Here, the history $h \in H$ contains reviews of all cards. This matters because reviewing related material may strengthen or interfere with the retrievability of a given card. It also enables better initial estimates for new cards: a model that can read card content and knows a student’s history with related material can make an informed prediction before the first review of that card, rather than falling back to a generic prior.

Second, cards are represented by their content rather than a categorical identifier. Traditional systems assign each card an opaque ID; here, $C$ is the card content space. This has a practical consequence: card identity management becomes unnecessary, and edits are handled naturally — if a card’s content changes substantially, the model treats it as a different card. Traditional systems must track edits and decide heuristically whether a change warrants resetting scheduling state; here the problem does not arise.

Stability, difficulty, and derived quantities

Framing the output as a forgetting curve rather than a point-in-time probability opens up useful derived concepts.

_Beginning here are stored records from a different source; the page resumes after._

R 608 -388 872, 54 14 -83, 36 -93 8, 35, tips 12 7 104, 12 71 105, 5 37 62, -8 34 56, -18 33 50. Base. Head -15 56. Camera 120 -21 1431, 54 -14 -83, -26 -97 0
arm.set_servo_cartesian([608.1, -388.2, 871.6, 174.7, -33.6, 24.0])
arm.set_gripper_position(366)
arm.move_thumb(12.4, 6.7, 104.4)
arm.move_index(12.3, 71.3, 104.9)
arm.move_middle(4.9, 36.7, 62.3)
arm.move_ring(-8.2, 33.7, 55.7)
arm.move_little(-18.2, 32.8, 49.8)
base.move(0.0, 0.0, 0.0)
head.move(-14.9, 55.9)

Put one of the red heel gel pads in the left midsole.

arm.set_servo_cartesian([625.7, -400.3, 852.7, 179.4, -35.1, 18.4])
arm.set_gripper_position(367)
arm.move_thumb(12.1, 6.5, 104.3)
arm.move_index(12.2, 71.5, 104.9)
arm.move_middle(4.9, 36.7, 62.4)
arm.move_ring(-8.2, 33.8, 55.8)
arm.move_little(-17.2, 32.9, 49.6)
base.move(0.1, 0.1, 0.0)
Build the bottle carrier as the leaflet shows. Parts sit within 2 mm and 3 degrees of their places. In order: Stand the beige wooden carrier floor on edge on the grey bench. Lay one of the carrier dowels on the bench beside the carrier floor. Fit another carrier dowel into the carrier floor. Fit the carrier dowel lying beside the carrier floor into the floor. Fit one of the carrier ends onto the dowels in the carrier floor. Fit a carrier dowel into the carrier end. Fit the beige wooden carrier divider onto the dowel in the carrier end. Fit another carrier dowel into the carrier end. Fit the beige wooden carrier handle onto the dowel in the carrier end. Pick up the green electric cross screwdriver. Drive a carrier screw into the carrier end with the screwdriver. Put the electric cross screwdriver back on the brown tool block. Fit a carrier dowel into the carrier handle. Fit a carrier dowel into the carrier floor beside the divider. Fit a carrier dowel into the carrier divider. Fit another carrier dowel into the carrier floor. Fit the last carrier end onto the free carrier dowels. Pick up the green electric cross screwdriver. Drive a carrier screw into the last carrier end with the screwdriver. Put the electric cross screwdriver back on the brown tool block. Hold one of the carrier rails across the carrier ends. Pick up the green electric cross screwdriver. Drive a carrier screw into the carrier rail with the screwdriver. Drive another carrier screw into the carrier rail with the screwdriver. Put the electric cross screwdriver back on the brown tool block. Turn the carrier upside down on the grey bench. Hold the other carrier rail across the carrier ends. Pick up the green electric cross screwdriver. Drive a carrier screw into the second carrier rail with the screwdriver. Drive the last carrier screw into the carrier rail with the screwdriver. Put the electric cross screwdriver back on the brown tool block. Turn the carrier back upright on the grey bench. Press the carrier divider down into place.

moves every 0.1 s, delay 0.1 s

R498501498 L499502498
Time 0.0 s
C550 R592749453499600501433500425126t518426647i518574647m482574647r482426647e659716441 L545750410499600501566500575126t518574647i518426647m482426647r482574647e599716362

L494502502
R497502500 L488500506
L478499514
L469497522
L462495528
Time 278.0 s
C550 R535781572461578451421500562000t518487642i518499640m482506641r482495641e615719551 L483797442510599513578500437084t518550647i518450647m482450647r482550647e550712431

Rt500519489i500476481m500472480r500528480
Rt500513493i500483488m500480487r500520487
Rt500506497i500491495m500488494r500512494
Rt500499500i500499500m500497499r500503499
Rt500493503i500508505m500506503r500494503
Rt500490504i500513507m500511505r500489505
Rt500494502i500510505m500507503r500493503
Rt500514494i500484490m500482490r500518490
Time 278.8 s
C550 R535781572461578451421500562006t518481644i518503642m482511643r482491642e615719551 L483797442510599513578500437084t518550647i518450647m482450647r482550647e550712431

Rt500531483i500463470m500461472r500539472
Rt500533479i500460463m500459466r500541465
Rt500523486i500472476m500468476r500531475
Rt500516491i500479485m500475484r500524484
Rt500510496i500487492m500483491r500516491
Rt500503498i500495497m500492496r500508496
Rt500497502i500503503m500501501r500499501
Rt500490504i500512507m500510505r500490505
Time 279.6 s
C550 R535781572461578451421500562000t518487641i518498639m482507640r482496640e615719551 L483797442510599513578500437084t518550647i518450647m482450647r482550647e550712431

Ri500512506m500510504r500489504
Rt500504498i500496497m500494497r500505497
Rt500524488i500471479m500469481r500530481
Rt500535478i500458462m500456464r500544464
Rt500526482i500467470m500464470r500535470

Stability can be defined as:

τ = min {δ \geq 0 : m (s, h, c) (δ) \leq 0.9}

That is, stability is the elapsed time at which retrievability first drops to 90%. This generalizes the notion used in FSRS and SuperMemo, and only requires that the forgetting curve eventually crosses 0.9.

Traditional models such as FSRS and SuperMemo make stability an explicit latent state alongside difficulty $d$ — a variable governing how much stability grows with each successful review, derived from and updated by the review history. In our formalization, neither needs to be tracked explicitly: the model takes the full history $h$ and card $c$ as inputs and can implicitly recover whatever information they encode. Stability is a derived quantity read off from the forgetting curve; difficulty is not prescribed — a model may maintain it as an explicit latent state or derive it implicitly from $h$ and $c$ . This keeps the formalization agnostic to how different models represent memory dynamics internally — whether as explicit state variables, neural hidden states, or time-windowed counts.

Second-order uncertainty

Retrievability is already a form of uncertainty: a value of 0.5 means the model is unsure whether the student will recall the card, while 0.9 means it is fairly confident they will. This is first-order uncertainty — uncertainty about the outcome. Second-order uncertainty is uncertainty about that probability itself: how confident is the model in its estimate of 0.9?

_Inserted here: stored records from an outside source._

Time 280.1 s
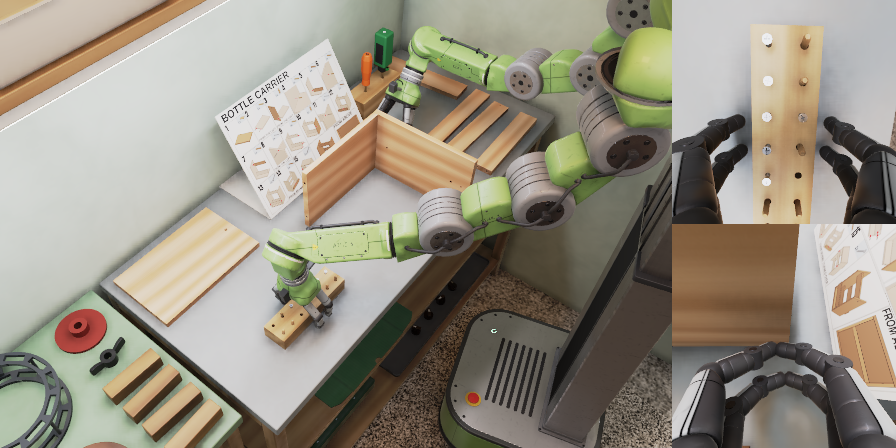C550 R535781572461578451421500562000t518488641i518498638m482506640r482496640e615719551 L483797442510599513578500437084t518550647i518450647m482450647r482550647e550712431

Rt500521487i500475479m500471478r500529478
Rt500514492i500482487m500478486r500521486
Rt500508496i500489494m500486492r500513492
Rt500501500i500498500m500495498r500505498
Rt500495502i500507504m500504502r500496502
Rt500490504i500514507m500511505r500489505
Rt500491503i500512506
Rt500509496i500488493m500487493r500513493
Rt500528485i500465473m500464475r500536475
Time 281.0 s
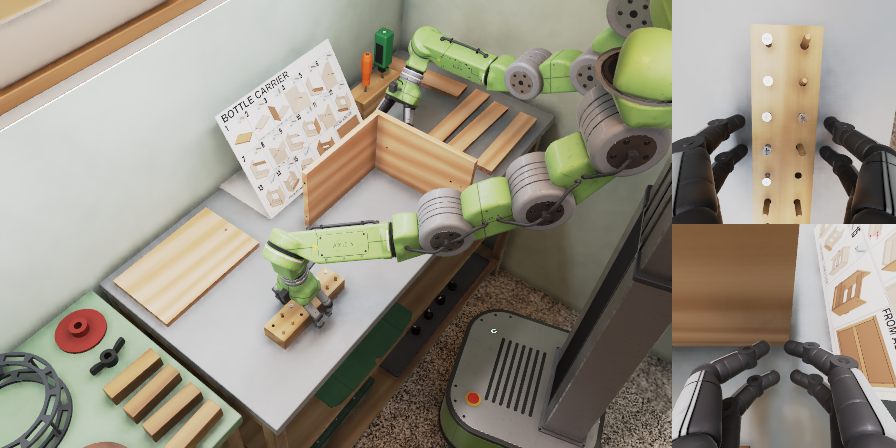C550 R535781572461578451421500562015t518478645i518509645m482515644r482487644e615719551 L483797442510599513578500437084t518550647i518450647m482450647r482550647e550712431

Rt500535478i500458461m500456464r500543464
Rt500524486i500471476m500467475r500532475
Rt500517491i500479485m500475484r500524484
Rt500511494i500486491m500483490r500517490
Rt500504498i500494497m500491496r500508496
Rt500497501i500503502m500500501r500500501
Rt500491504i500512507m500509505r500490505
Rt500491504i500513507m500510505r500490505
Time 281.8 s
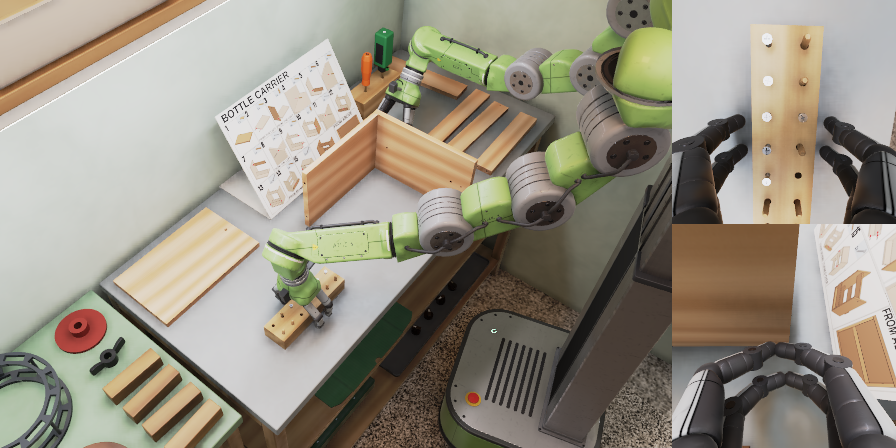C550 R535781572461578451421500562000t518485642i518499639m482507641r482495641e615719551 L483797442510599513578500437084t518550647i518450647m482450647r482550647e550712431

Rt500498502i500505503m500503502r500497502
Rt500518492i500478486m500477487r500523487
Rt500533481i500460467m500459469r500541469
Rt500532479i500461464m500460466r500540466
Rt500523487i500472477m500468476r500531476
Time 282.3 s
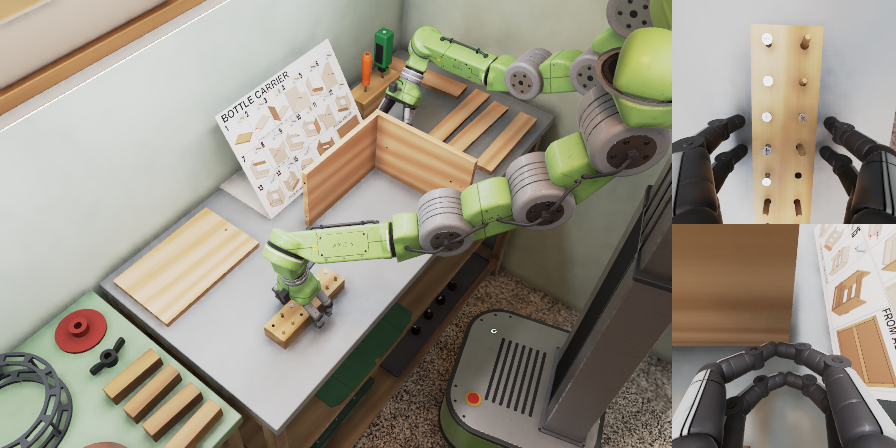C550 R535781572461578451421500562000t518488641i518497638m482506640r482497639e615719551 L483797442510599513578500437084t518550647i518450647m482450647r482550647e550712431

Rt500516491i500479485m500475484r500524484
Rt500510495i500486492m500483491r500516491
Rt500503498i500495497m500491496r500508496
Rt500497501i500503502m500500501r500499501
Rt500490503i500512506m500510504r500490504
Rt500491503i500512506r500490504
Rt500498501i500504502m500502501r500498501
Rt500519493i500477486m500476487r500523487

A natural question is whether the model can output not just a point estimate of retrievability, but a distribution over it — expressing both a mean and a confidence in that mean. Formally, the codomain of $m$ would change from forgetting curves valued in $[0, 1]$ to forgetting curves valued in $M ([0, 1])$ , the set of probability measures on $[0, 1]$ :

m : S \times H \times C \to (R^{+} \to M ([0, 1]))

Retrievability would then be the mean of the predictive distribution:

retrievability (δ) = E_{p \sim m (s, h, c) (δ)} [p]

The Beta distribution $Beta (α, β)$ is one natural example, with mean $\frac{α}{α + β}$ and concentration $κ = α + β$ encoding confidence in that mean, but the idea applies to any distributional form.

This would be genuinely useful for scheduling. Consider a student who has tagged a set of cards for an upcoming exam. Card A has high mean retrievability but substantial uncertainty — the model is not confident in its estimate. Card B is unrelated to the exam and has low mean retrievability with little uncertainty — confidently predicted to be near-forgotten. A scheduler that sees only point estimates would prioritize Card B, since its expected retrievability is lower. A scheduler aware of second-order uncertainty would instead prioritize Card A: the high uncertainty means the true retrievability could be considerably lower than the mean suggests, and the exam tag raises the stakes of being wrong. Point estimates cannot support this kind of risk-sensitive reasoning.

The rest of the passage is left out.